Komdigi laporkan lebih dari 7 ribu rekening
Menteri Komunikasi dan Digital, Meutya Hafid, menjelaskan bahwa data yang disampaikan kepada OJK mencakup lebih dari 7 ribu rekening yang terindikasi terkait aktivitas judi online.
"Bank dengan pelanggan terbanyak mungkin tantangannya jadi lebih berat, sehingga jumlahnya cukup besar. Ini data-data yang kita laporkan ke OJK yang terkait dengan lebih dari 7 ribu (rekening)," ujarnya dalam OJK Banking Forum 2026 di Jakarta, Selasa, 14 Juli 2026.
Menurut Meutya, laporan tersebut berasal dari berbagai bank, baik bank konvensional maupun bank syariah. Jumlah rekening yang dilaporkan di masing-masing bank pun berbeda-beda, mulai dari belasan hingga ratusan rekening.
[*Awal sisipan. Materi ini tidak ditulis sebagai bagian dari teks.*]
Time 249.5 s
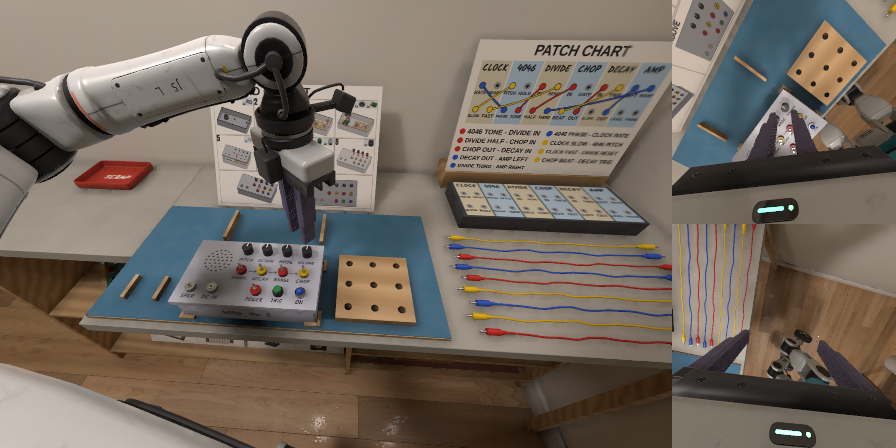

Bukan untuk menyudutkan perbankan
Meutya menegaskan penyampaian data tersebut tidak dimaksudkan untuk menyalahkan atau menyudutkan bank tertentu.
Ia menjelaskan bahwa bank dengan jumlah nasabah lebih besar memiliki peluang lebih tinggi dimanfaatkan oleh pelaku judi online sebagai tempat melakukan transaksi keuangan.
Karena itu, pemerintah menilai penanganan judi online tidak cukup hanya dengan memblokir situs. Rekening yang menjadi jalur keluar masuk dana juga perlu ditindak agar rantai transaksi dapat diputus secara menyeluruh.
Perbankan diminta memperkuat KYC
Dalam kesempatan itu, Meutya juga mengajak seluruh perbankan meningkatkan penerapan prinsip know your customer (KYC) agar potensi penyalahgunaan rekening bisa dicegah sejak awal.
"Kita meyakini kalau KYC Bapak-Ibu dikuatkan hingga ke daerah atau gerai-gerai perbankan, ini bisa dideteksi lebih awal. Jadi tidak usah ada banyak laporan rekening bermasalah kalau dari awal pembukaan rekeningnya bisa dihindari," katanya.
Menurutnya, penguatan proses verifikasi saat pembukaan rekening menjadi salah satu langkah penting untuk mengurangi peluang rekening dimanfaatkan dalam transaksi ilegal.
Puluhan ribu rekening diproses, ribuan telah diblokir
Selain melaporkan lebih dari 7 ribu rekening yang terindikasi judi online, Komdigi juga telah menyerahkan sekitar 38 ribu rekening kepada OJK untuk menjalani proses enhanced due diligence (EDD).
Dari total tersebut, sebanyak 32.453 rekening telah diblokir setelah melalui tahapan verifikasi yang dilakukan sesuai prosedur.
Tak hanya rekening bank, Komdigi turut menyampaikan laporan mengenai sejumlah akun dompet digital kepada Bank Indonesia. Langkah ini dilakukan sebagai bagian dari penguatan pengawasan terhadap transaksi yang diduga berkaitan dengan aktivitas judi online.